Common mistakes and pitfalls

• Reading absorbance above 1.5. Stray light makes A flatten; concentrations come out under-reported. Dilute the sample to land in 0.1 – 1.0 absorbance and re-measure.
• Forgetting to blank. Solvent, buffer salts, even cuvette glass absorb a little. Always blank against the matrix you're measuring in, not pure water.
• Using a plastic cuvette in the UV. Polystyrene cuts off below 340 nm; PMMA below 280 nm. Reading A_260 in PS gives nonsense — always quartz for UV.

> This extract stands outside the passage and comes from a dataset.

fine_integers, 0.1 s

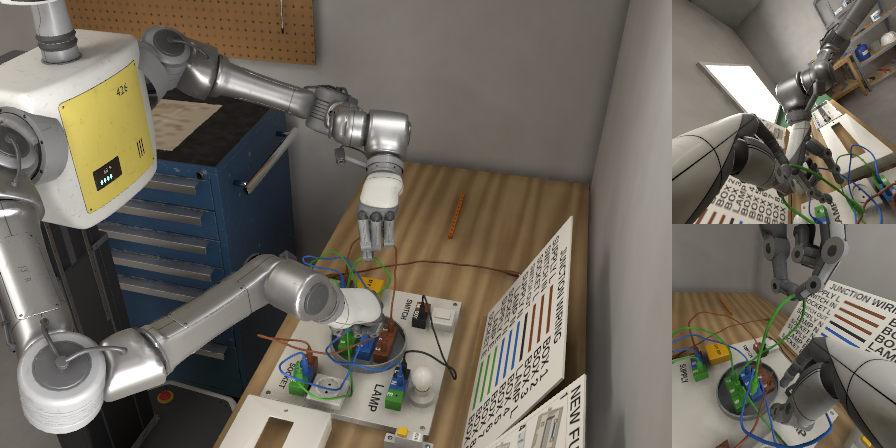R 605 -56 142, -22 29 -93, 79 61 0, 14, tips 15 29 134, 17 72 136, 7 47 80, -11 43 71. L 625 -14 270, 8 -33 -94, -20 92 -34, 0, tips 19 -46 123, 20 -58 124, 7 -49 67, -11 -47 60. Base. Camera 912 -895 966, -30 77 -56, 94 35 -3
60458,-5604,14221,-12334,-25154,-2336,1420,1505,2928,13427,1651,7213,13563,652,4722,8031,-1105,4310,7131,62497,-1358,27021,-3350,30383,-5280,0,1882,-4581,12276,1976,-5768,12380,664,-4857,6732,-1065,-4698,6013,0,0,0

• Ignoring scattering from particulates. Cloudy samples scatter light, mimicking absorbance with a wavelength-dependent baseline (~1/λ⁴). Filter through 0.22 µm or centrifuge before reading; baseline-subtract a smooth Rayleigh fit if you must.
• Trusting concentration above the linearity limit. Beer-Lambert holds when molecules don't interact. Aggregating dyes (cyanines, porphyrins) deviate sharply at concentrations above ~10 µM.

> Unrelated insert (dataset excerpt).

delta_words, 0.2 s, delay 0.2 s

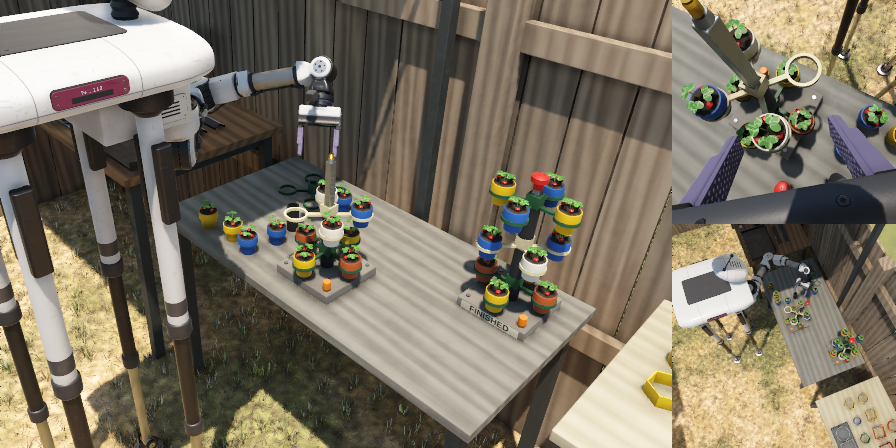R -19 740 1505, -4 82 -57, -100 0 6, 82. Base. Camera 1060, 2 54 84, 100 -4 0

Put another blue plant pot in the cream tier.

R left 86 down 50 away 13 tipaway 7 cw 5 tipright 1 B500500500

• Not warming the lamp. Deuterium and tungsten lamps drift in the first 15 minutes after switch-on. Quantitative work needs a warm-up period and a fresh blank.
• Confusing ε at one wavelength with another. Molar absorptivity is wavelength-specific. Quoting "ε = 8919" for DNA without specifying 260 nm will get you 50% errors at neighbouring wavelengths.
• Mixing up 260/280 and 280/260. The convention is the larger over the smaller, so DNA's 260/280 > 1. Some software flips it; check the axis label.